Now we get to the inferior planets, inside the earth to the sun. Venus rises at 3:45 a.m. to begin the month just above Aldebaran in Taurus the Bull. Then the other inferior planet, Mercury, finally finishes this great parade as it rises in the east just 45 minutes before sunrise. Mercury will drop out of this great lineup by the end of the first week of this month, only to reappear in the evening sky by July 25.
The last two planets in our solar system, Uranus and Neptune, will also line up in order, but only with each other and not with the other five planets we just covered. Uranus will show up about evenly spaced between Venus and Mars and Neptune is located between Jupiter and Saturn, but much closer to Jupiter. You will need at least a small telescope to see those two last planets in our solar system. Uranus glows with a subtle greenish light and Neptune is a pale blue.
It is always nice to see at least one or two planets and the moon at the same time to get a much better sense of our ecliptic plane in space and how we are really orbiting the sun. Now we can see all seven of our planets at the same time. The moon will always pass fairly near any given planet once a month, but it is particularly impressive when they are all nicely lined up and you can get a good sense of its speed and its shape along the ecliptic with so many markers on its path.
The Southern Delta Aquarid meteor shower will start in mid July when the moon begins to point out all of our planets. It will peak during the morning of July 30. These meteors tend to be fainter than the Geminids and other meteors because they are smaller particles of dust than other showers create and they are hitting our upper atmosphere at slower speeds, only about 25 miles per second. The Perseids are much faster at 40 miles per second. By comparison, the earth is always moving around the sun at 18.6 miles per second, or exactly 10,000 times slower than the speed of light.
JULY HIGHLIGHTS
July 1: Venus passes just one degree north of Aldebaran in Taurus this morning.

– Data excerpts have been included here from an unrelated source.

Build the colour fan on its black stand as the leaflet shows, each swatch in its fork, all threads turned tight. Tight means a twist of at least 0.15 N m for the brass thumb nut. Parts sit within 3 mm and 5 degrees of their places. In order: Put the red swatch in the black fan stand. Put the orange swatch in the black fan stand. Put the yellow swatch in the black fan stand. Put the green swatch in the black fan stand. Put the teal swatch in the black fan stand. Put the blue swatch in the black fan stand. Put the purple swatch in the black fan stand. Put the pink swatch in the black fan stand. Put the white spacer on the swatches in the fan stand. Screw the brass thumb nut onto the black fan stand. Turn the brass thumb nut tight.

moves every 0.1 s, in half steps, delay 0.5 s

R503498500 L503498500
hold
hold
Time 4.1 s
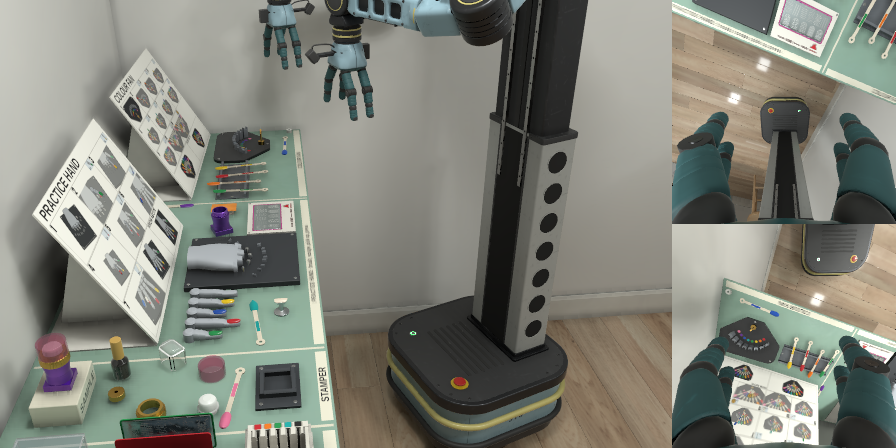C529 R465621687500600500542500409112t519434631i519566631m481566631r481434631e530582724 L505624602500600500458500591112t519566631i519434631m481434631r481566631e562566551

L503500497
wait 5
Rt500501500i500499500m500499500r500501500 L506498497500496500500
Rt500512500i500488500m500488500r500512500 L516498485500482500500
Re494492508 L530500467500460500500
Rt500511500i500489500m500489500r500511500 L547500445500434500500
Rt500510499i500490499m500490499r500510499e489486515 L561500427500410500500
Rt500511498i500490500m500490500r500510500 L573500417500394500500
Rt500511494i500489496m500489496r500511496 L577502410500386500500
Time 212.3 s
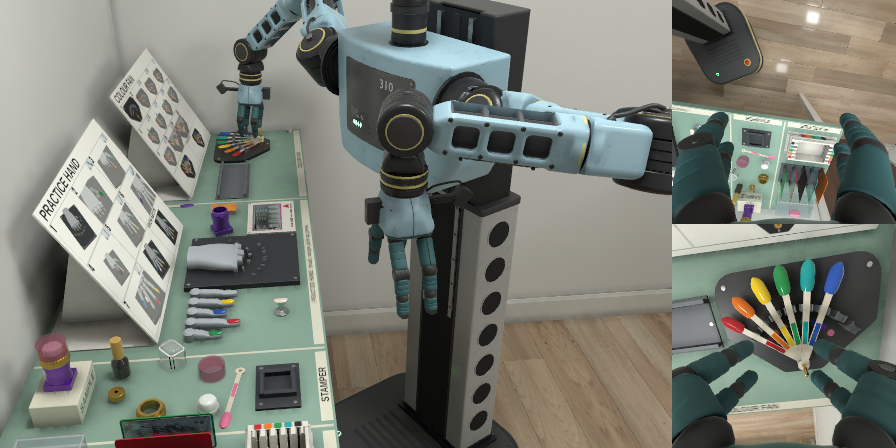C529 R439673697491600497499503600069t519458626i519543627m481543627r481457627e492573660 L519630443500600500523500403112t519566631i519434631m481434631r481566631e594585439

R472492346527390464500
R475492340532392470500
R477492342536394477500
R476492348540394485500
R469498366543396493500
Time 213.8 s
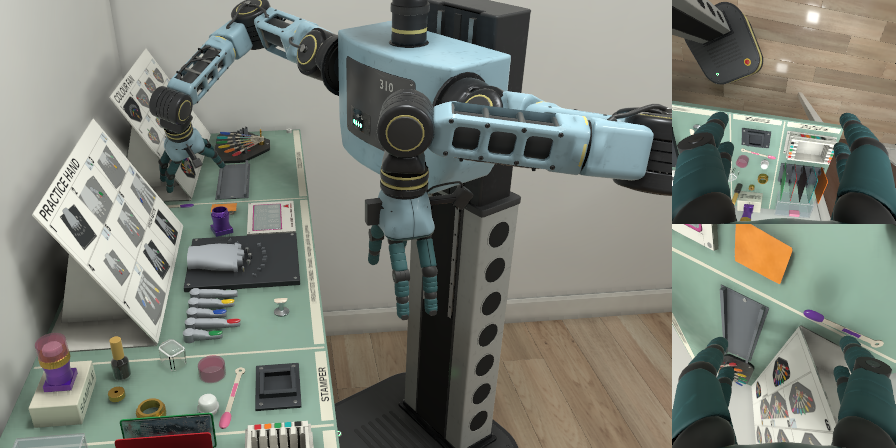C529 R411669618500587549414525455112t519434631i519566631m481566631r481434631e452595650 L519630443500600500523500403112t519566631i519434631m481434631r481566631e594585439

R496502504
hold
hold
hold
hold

July 3: In 1935, Harrison Schmitt was born. He, along with Gene Cernan, where the last two humans to ever walk on the moon with Apollo 17 on Dec. 11, 1972.

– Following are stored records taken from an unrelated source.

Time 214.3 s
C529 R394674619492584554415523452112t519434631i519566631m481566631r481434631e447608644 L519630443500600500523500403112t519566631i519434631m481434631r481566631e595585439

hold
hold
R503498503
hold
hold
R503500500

July 4: Earth is at aphelion or farthest from the sun for the year at 94.5 million miles today. That is only 3.4% farther than it was at perihelion on Jan. 4.
July 6: First quarter moon is at 10:14 p.m. Isaac Newton published his Principia in 1687.
July 7: The Mars Opportunity Rover was launched in 2003. It enjoyed great success and discovered many unexpected things on Mars over 14 years, along with its twin, the Spirit Rover, far outlasting its expected life of only three months.
July 10: The waxing gibbous moon is near Antares in Scorpius this evening. Antares, similar to Betelgeuse, has a discernible orange hue. It’s about 500 light years away and about 700 times the diameter of our own sun.
July 12: Buckminster Fuller was born in 1895. He was known as the planet’s friendly genius and invented many useful things including the geodesic dome.
July 13: Full moon is at 2:38 p.m. This is also known as the Hay or Thunder Moon. Venus will pass very close to M1, the Crab Nebula in Taurus this morning.
July 16: The moon passes near Saturn.
July 17: The moon passes near Neptune this morning. The first photograph of a star was taken in 1850.
July 18: India became the seventh nation to launch its own satellite in 1980.
July 19: The moon is near Jupiter this morning.
July 20: In 1969 the first humans landed on the moon – Neil Armstrong and Buzz Aldrin with Apollo 11.
July 21: The moon is near Mars this morning.
July 28: The Southern Delta Aquarids peak this morning.
Bernie Reim of Wells is co-director of the Astronomical Society of Northern New England.